Save the princess, slay the arch villain, explore the whole map… that’s all so commonplace. With the advance of gamification, we can use a game for many other purposes. Including serious stuff, in the manner of the aptly named “serious games”.
The dream goal of gamification is to make every experience fun. However, having fun in a serious game is not the goal, but just a tool to achieve other purposes: learning, communicating a message or an opinion, or making scientific headway, for example.

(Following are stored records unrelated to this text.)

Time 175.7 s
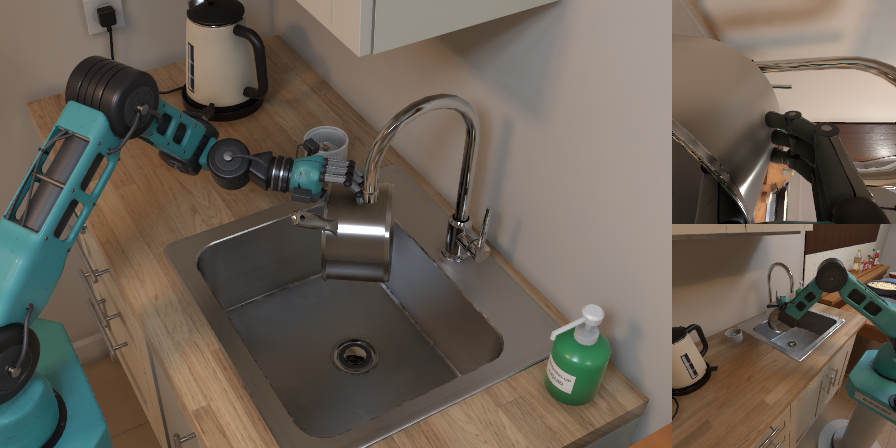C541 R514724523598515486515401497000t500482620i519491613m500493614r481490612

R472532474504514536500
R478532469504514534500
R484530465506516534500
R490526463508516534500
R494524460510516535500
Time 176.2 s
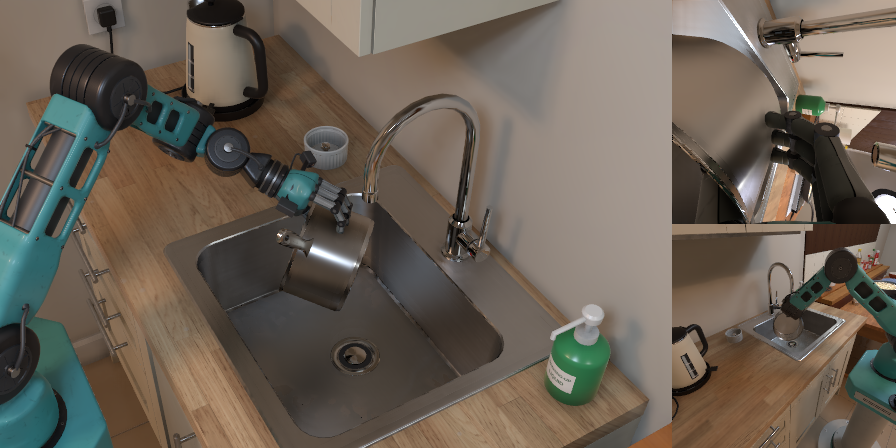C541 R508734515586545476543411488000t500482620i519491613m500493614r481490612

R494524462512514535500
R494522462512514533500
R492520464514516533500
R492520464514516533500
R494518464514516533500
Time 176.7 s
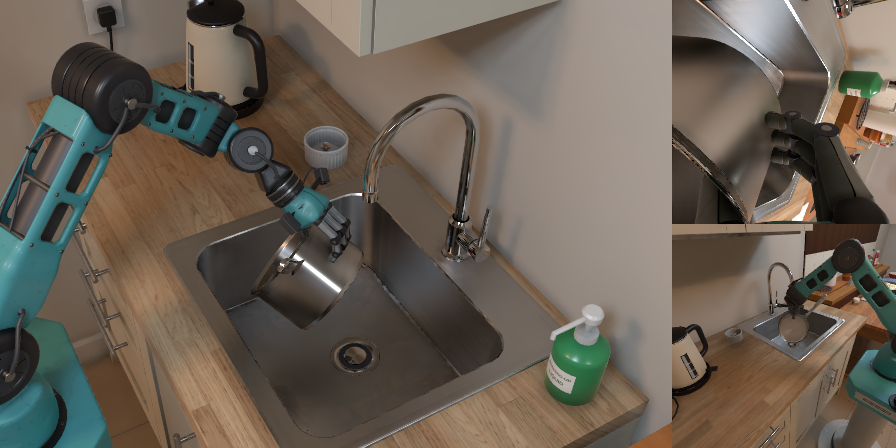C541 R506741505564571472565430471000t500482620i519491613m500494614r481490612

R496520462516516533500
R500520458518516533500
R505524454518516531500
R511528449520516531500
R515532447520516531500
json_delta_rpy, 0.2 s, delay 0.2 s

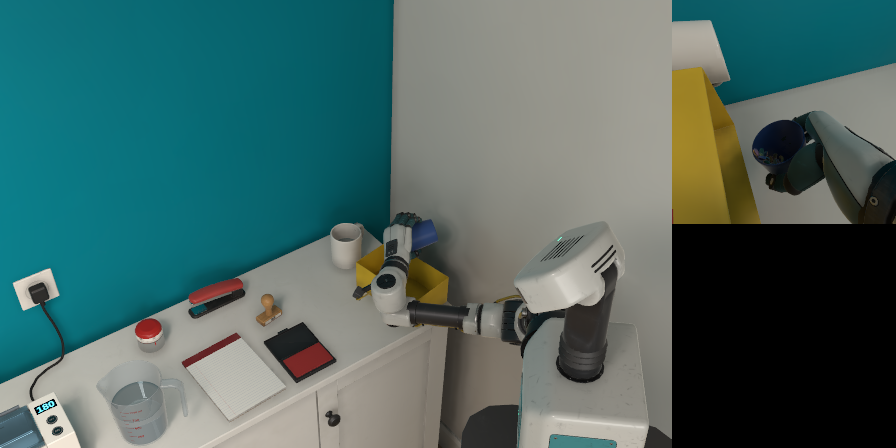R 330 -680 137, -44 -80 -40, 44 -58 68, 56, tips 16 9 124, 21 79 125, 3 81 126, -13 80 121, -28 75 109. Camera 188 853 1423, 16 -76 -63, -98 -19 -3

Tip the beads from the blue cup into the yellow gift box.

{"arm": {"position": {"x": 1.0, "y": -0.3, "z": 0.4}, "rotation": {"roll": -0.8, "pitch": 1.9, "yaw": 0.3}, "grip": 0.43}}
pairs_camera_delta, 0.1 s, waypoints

We won’t recount here the history of serious games since the first educational games in the mid-20th century. We will just settle for a highly poetic metaphor: serious games have flourished in the past years like a field of daisies at the dawn of spring.
Here are some examples:
The educational game
As we mentioned, using a fun experience in an educational system is far from being new and happens to be particularly well-suited in the context of evaluating and rewarding students’ progress, whether by giving stickers, gold stars, or excellent marks.
What recently turned the tide is the development of digital interfaces that enabled many improvements:
- The use of an avatar.
- The creation of an immersive visual universe.

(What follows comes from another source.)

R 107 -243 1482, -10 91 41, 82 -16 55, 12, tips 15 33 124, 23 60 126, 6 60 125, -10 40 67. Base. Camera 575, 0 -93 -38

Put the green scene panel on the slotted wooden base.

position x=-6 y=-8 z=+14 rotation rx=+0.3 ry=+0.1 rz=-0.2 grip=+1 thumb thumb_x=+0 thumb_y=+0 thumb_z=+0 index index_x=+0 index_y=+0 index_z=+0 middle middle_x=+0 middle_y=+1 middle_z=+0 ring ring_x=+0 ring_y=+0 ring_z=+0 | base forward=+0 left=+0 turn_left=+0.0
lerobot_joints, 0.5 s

- Immediate feedback without waiting for the next maths test the following Thursday.
The Voyage is a game developed for the Tasmanian Museum and Gallery at the end of 2015 and available online.

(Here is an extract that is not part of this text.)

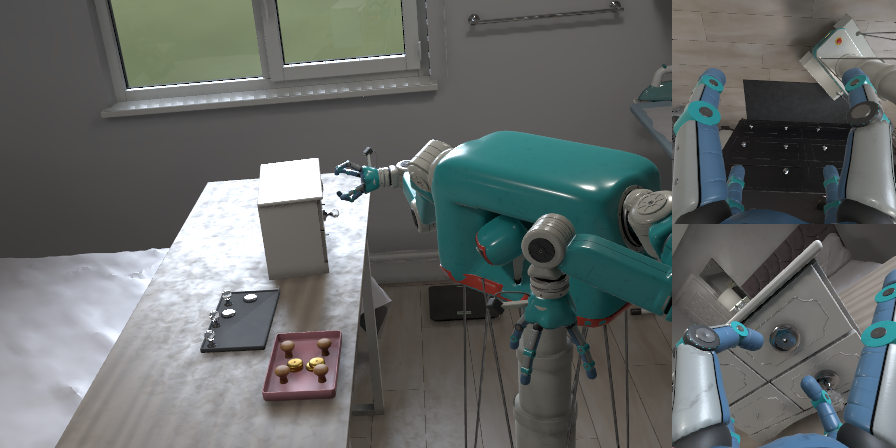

You are the Surgeon Superintendent on a ship taking convicts from London to Van Diemen’s Land – now known as Tasmania. Your role is to make sure as many convicts as possible reach the colony safe and healthy.
You alternate between different phases: getting the historical background (told in the voice of an old sea dog); making all sorts of decisions and choices, managing supplies, and checking on sick travelers; and mini-games like loading the ship or catching rats.
Beyond the fun (yes, this game is very well made and actually fun to play!), the interest of the game resides in the historical accuracy. The ships you choose at the beginning of the game are real ships. Same thing for the supplies you bring or the route you take.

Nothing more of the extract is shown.